Joe (Bryan Cranston) and Sandra Brody (Juliette Binoche) are American scientists working in a Japanese nuclear power plant in the early 90s when an unexplainable disaster strikes and Sandra dies a horrible death. Twenty-something years later, the area where the meltdown happened became a forbidden zone and Joe became a conspiracy nut, convinced that the Japanese government is protecting something unspeakable. Meanwhile, Joe's son Ford Brody (Aaron Taylor-Johnson) is now an adult, working as a explosive ordnance disposal officer for the U.S Army and he's trying to life a normal life with his wife (Elizabeth Olsen) and child (who cares?). Torn between the mysterious death of his mother and his quiet American life, Joe will seek closure at the risk of facing giant space monsters.

There has been 33 Godzilla movies made, at least that I know of. It's a lot, and the challenge of shooting a movie in this franchise is to tell an interesting, original and dramatic story with mass appeal and deliver the wide-scale chaos that people want and I'll be honest, GODZILLA struggles to accomplish the task. The story of the Brody family is predictable and is used as a prologue to some monsters action, yet it seems to drag on forever. 

I understand needing to go through the motions to a certain extent, to set things up, but the domestic drama of Joe Brody seems to be going on forever. Godzilla is supposed to be about terrifying nuclear mutants, not about a grief stricken family, even if the family is grief stricken because of terrifying nuclear mutants. For those who are looking forward to seeing the magnificent Bryan Cranston in action here, understand that his role is a belittling of his talent in itself. I almost threw in the towel on the movie after seeing Cranston do the Tom Cruise dash.

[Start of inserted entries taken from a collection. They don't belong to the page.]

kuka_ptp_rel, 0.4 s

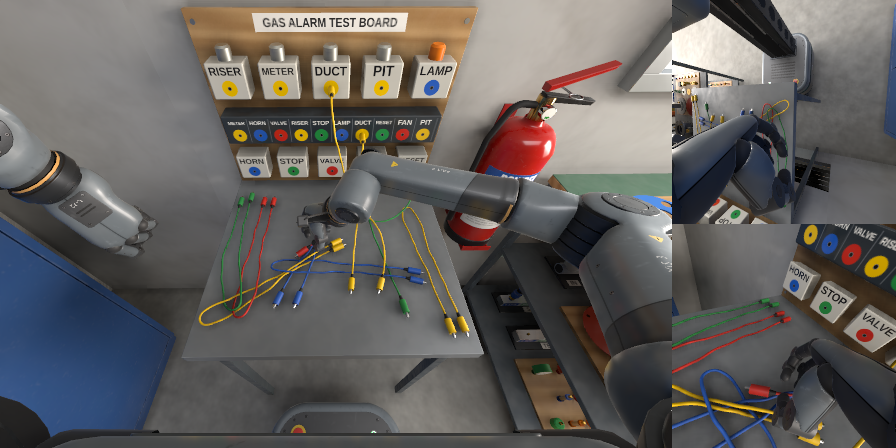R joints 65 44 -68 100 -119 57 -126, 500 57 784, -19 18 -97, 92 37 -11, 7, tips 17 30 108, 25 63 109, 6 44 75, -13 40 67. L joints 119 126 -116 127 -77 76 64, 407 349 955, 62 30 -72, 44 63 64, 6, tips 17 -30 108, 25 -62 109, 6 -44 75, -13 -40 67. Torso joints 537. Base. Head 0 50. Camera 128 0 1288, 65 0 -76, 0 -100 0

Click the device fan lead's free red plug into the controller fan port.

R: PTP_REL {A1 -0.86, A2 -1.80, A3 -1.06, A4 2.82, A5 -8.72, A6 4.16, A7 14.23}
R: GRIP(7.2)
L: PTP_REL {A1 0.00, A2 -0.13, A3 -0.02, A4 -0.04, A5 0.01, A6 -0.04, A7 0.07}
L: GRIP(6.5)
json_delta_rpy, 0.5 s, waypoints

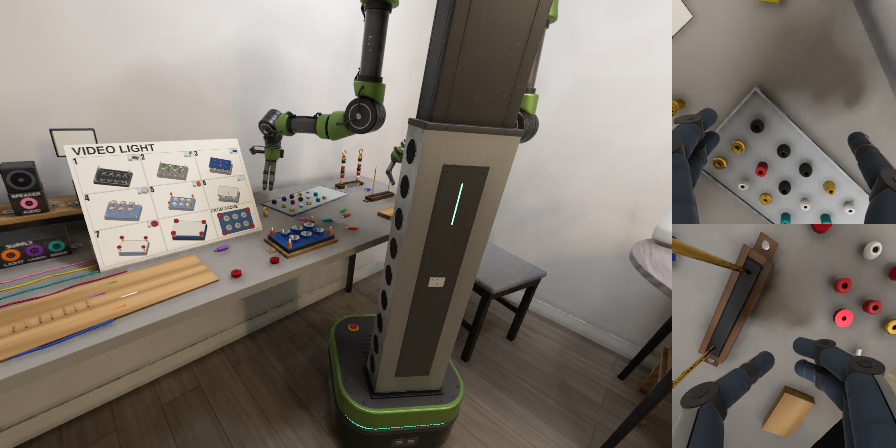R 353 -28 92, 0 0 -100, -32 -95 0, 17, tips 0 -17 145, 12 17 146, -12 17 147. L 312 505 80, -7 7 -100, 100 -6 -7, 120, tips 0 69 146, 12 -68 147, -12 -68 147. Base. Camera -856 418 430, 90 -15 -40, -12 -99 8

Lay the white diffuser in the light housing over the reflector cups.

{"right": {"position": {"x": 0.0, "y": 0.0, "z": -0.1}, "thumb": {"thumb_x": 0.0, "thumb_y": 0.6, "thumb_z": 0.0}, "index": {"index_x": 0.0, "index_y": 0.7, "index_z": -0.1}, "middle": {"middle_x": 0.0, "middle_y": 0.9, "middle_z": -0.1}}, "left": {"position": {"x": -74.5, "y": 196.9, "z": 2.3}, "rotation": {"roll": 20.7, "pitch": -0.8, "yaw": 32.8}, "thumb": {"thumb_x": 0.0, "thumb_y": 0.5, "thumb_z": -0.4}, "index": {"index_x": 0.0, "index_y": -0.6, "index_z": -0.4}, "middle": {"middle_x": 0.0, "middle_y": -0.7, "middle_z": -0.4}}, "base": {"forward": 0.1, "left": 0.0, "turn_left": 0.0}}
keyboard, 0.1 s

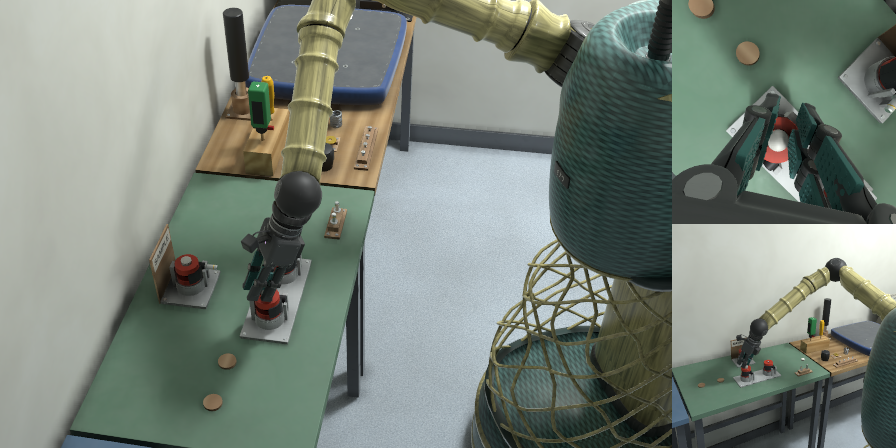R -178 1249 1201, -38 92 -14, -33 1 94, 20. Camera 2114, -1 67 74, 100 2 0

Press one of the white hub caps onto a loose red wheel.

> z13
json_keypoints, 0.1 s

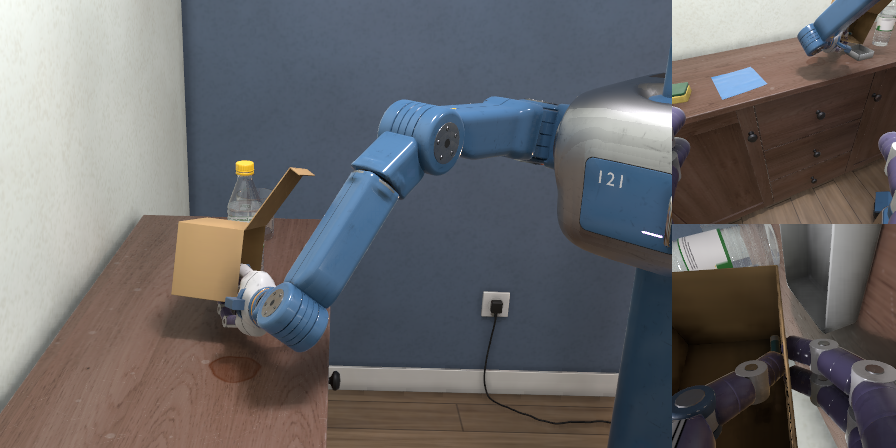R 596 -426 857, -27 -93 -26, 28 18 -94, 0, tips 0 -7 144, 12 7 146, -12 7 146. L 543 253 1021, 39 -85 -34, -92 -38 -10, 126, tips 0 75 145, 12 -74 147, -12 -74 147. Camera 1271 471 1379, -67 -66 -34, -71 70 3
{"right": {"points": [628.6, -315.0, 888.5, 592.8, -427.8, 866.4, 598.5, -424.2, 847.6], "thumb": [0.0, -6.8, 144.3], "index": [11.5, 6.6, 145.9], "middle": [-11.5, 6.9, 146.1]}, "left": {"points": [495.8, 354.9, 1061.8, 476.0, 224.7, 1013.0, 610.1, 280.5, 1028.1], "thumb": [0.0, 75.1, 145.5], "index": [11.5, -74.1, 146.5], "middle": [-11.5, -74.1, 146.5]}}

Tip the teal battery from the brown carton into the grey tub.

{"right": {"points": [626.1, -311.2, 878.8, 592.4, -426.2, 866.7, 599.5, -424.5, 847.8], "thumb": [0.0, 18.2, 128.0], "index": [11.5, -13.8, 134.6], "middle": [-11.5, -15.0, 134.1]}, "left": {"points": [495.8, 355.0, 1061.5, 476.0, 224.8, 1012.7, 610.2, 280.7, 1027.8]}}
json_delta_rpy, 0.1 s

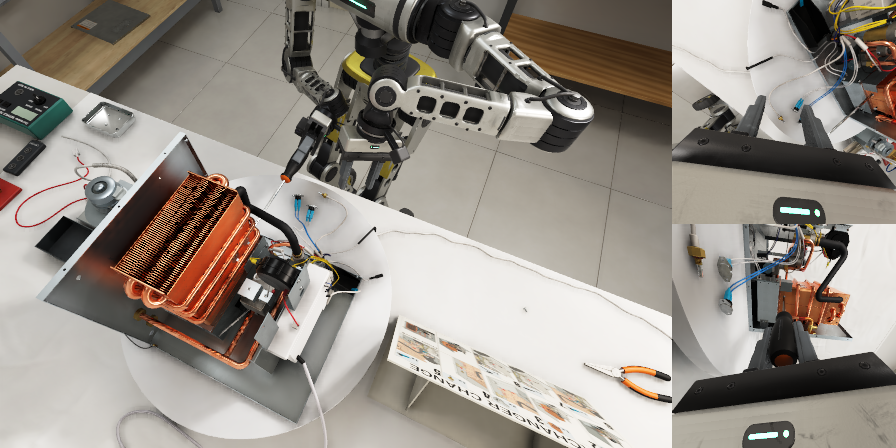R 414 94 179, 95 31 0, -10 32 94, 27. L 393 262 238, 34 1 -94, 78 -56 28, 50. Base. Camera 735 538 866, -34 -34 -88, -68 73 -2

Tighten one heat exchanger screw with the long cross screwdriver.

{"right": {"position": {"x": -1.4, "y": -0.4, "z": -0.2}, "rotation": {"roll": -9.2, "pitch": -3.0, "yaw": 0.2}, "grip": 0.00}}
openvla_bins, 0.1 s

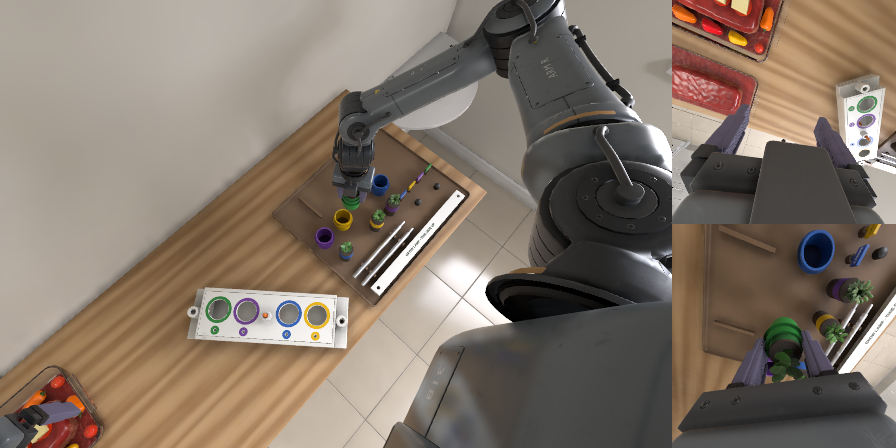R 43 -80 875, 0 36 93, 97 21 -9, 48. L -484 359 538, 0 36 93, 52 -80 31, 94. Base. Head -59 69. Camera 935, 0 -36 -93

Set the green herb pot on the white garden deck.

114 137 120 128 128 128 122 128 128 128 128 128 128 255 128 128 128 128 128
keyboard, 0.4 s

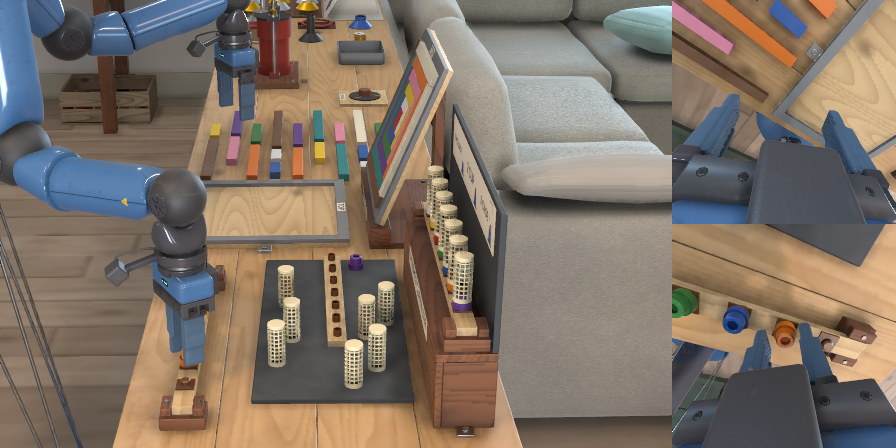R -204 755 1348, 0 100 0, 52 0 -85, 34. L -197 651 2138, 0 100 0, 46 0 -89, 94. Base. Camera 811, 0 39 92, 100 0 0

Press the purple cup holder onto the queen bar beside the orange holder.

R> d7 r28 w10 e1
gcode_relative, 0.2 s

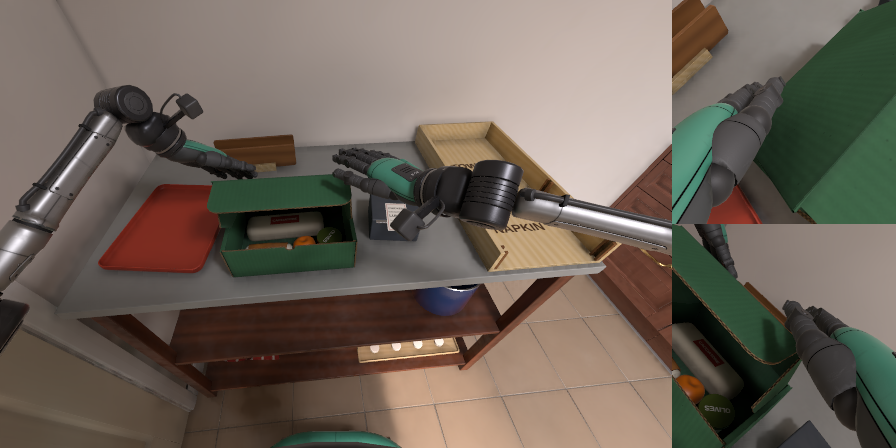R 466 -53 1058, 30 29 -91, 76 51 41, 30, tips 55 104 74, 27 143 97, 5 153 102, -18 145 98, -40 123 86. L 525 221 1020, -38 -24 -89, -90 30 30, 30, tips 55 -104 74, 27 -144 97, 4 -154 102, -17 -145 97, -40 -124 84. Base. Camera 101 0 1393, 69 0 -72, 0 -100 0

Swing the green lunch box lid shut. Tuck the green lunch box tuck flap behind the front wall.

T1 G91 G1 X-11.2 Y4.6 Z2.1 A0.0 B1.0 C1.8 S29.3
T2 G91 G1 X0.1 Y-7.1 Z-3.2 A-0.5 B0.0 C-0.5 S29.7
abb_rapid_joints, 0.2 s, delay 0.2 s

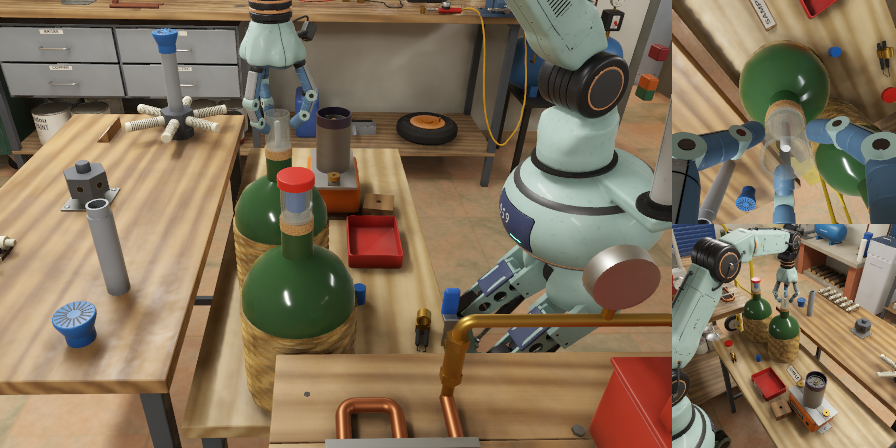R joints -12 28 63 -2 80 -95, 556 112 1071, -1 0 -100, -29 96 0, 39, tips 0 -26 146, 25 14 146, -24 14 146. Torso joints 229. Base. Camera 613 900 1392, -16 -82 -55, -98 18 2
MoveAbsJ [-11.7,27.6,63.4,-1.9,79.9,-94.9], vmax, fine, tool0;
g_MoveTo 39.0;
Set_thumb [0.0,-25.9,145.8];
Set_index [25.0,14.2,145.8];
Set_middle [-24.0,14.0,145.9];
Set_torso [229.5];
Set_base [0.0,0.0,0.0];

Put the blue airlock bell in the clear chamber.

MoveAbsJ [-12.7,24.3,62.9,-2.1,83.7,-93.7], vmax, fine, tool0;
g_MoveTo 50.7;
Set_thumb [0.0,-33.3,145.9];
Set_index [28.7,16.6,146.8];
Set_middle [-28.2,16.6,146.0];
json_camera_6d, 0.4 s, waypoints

''Director, what's my line again?''

''DEEEEEERRRPPP.''

But I'm glad I didn't.

You know what? Once Godzilla FINALLY showed his majestic self on screen, sporting an early-Mike Tyson ready-to-throw-down stare, it was all OK. I kind of got what it was all about. GODZILLA is dramatically constructed like a boxing night. It's at first deliberately frustrating, but it feeds on your anticipation. You paid to see the main event, but the movie is going to put you through the undercard first and tase you with glimpses at the featured attraction. It's kind of manipulative, but it worked for me. I was getting restless in my plane seat, and then I let out a heartfelt : ''AAAAAAAAW YEAAAAAAAAH'' as Godzilla and the MUTOs were about to throw down in the Bay area. I don't really hold freakin' GODZILLA to any standards of narrative integrity. Give me angry monsters fighting and I'll be fine.

Overall, I really liked GODZILLA. It gave me what I was hoping for. I did not watch PACIFIC RIM in 2013 and I like to believe that I've outgrown my love for giant things fighting one another, but there's something about this Japanese nuclear fella that's hard not to love. He's got an aura and a mythology that you can't replicate through other projects. GODZILLA is a mainstream movie, which means that it's meant to please as many people as possible AND that it's probably going to piss off the purists. I'm no purist of the franchise, so I liked it a lot. There is not as much Godzilla as I wished there was, but it matters when he's on screen. It's entertainment before it is art, but it's clever and dynamic and it's a lot of fun.